On Tuesday, OpenAI released a new tool designed to help developers and businesses build AI agents (automated systems) that can use their own AI models and frameworks to accomplish tasks independently.
This tool is part of OpenAI's new answers API, allowing you to develop custom AI agents that can perform web searches, scan corporate files, and navigate websites. The answer API effectively replaces Openai's assistant API, which is scheduled to go to sunset in the first half of 2026.
The hype around AI agents has grown dramatically in recent years, despite the tech industry having a hard time showing or defining people what “AI agents” really are. In the latest example of agent hype running ahead of utilities, the Chinese startup butterfly effect went viral earlier this week on a new AI agent platform called Manus, which users quickly discovered, and did not offer much of the company's promises.
In other words, Openai has a high interest in getting the agent right.
“It's very easy to demonstrate an agent,” Openai's API product head Olivier Godemont told TechCrunch in an interview. “Scaling agents is pretty difficult, and it's very difficult to get people to use it.”
Earlier this year, Openai introduced two AI agents to ChatGPT. The operator is a deep search that navigates the website on your behalf and compiles research reports for you. Both tools provided a glimpse into what agent technology could achieve, but in the “autonomous” sector it required considerable hope.

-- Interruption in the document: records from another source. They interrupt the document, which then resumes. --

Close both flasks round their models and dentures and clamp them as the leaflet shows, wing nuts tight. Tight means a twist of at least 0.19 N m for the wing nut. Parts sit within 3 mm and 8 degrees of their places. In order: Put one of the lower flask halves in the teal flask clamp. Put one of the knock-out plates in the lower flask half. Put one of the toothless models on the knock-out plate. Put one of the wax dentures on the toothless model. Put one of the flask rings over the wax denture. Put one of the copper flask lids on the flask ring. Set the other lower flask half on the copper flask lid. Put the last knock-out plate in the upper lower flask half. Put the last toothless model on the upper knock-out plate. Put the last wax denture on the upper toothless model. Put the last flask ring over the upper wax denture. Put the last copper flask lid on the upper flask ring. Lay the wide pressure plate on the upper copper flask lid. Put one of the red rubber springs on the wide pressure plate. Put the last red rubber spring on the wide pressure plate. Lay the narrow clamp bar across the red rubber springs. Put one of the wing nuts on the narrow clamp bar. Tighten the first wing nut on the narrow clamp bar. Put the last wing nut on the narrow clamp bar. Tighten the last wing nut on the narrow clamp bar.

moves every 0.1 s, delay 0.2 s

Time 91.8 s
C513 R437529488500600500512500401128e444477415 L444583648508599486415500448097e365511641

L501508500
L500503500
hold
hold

Now, OpenAI wants to use API answers to sell access to components that power AI agents, allowing developers to build their own operator and deep search style agent applications. Openai hopes that developers can create several applications with agent technology that they find more autonomous than what is currently available.
Using the Answer API, developers can tap the same AI model (preview) in Openai's ChatGPT Search Web Search Tool hood: GPT-4O Search and GPT-4O Mini Search. The model can browse the web to answer questions and cite the source when generating replies.
Openai claims that the GPT-4O and GPT-4O mini searches are very accurate. The company's SimpleQA benchmark measures the model's ability to answer questions that require short facts, and the GPT-4O search score is 90%, with a GPT-4O mini search score of 88% (higher ones better). For comparison, GPT-4.5 – Openai's much larger and more recently released model – just 63% score.
The fact that AI-powered search tools are more accurate than traditional AI models is not necessarily surprising. In theory, GPT-4O searches can look up the correct answer. However, web search does not provide a resolved problem for hallucinations. AI search tools tend to struggle with short navigation queries (such as “Lakers Scare Today”) beyond their de facto accuracy, and recent reports suggest that ChatGPT citations aren't always reliable.
The answer API also includes a file search utility that allows you to quickly scan files in your company's database to retrieve information. (Openai claims it does not train models on these files.) Additionally, developers using the Response API can tap Openai's Computer Usage Agent (CUA) model. This model generates mouse and keyboard actions, allowing developers to automate computer-used tasks such as data entry and app workflows.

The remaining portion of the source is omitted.